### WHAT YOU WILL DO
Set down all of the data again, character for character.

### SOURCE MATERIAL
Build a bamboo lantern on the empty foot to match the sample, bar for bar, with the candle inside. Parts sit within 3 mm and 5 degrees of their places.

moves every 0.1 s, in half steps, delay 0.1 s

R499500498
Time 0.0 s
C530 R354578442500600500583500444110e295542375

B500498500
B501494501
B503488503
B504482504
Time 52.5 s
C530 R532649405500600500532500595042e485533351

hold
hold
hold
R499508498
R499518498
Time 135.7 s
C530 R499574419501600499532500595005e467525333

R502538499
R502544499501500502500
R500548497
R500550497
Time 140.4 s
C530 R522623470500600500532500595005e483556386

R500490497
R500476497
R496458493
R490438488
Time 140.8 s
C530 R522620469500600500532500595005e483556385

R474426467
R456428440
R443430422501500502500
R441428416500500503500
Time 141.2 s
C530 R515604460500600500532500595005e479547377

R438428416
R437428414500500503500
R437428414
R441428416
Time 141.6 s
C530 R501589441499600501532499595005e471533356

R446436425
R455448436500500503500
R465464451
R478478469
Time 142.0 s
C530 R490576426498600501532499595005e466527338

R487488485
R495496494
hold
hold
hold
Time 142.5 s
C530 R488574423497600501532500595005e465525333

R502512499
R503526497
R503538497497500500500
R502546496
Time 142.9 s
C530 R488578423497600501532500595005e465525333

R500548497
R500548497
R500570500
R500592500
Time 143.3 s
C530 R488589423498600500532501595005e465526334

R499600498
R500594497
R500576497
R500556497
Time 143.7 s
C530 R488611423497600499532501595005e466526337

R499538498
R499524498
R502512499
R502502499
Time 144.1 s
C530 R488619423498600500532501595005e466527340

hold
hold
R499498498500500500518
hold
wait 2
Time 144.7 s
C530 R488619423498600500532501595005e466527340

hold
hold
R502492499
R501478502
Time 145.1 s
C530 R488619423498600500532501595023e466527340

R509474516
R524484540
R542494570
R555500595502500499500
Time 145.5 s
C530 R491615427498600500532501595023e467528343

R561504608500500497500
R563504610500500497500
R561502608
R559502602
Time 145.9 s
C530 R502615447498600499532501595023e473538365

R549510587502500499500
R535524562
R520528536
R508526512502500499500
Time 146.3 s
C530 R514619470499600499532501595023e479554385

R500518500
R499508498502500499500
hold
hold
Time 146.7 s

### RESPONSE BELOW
Build a bamboo lantern on the empty foot to match the sample, bar for bar, with the candle inside. Parts sit within 3 mm and 5 degrees of their places.

moves every 0.1 s, in half steps, delay 0.1 s

R499500498
Time 0.0 s
C530 R354578442500600500583500444110e295542375

B500498500
B501494501
B503488503
B504482504
Time 52.5 s
C530 R532649405500600500532500595042e485533351

hold
hold
hold
R499508498
R499518498
Time 135.7 s
C530 R499574419501600499532500595005e467525333

R502538499
R502544499501500502500
R500548497
R500550497
Time 140.4 s
C530 R522623470500600500532500595005e483556386

R500490497
R500476497
R496458493
R490438488
Time 140.8 s
C530 R522620469500600500532500595005e483556385

R474426467
R456428440
R443430422501500502500
R441428416500500503500
Time 141.2 s
C530 R515604460500600500532500595005e479547377

R438428416
R437428414500500503500
R437428414
R441428416
Time 141.6 s
C530 R501589441499600501532499595005e471533356

R446436425
R455448436500500503500
R465464451
R478478469
Time 142.0 s
C530 R490576426498600501532499595005e466527338

R487488485
R495496494
hold
hold
hold
Time 142.5 s
C530 R488574423497600501532500595005e465525333

R502512499
R503526497
R503538497497500500500
R502546496
Time 142.9 s
C530 R488578423497600501532500595005e465525333

R500548497
R500548497
R500570500
R500592500
Time 143.3 s
C530 R488589423498600500532501595005e465526334

R499600498
R500594497
R500576497
R500556497
Time 143.7 s
C530 R488611423497600499532501595005e466526337

R499538498
R499524498
R502512499
R502502499
Time 144.1 s
C530 R488619423498600500532501595005e466527340

hold
hold
R499498498500500500518
hold
wait 2
Time 144.7 s
C530 R488619423498600500532501595005e466527340

hold
hold
R502492499
R501478502
Time 145.1 s
C530 R488619423498600500532501595023e466527340

R509474516
R524484540
R542494570
R555500595502500499500
Time 145.5 s
C530 R491615427498600500532501595023e467528343

R561504608500500497500
R563504610500500497500
R561502608
R559502602
Time 145.9 s
C530 R502615447498600499532501595023e473538365

R549510587502500499500
R535524562
R520528536
R508526512502500499500
Time 146.3 s
C530 R514619470499600499532501595023e479554385

R500518500
R499508498502500499500
hold
hold
Time 146.7 s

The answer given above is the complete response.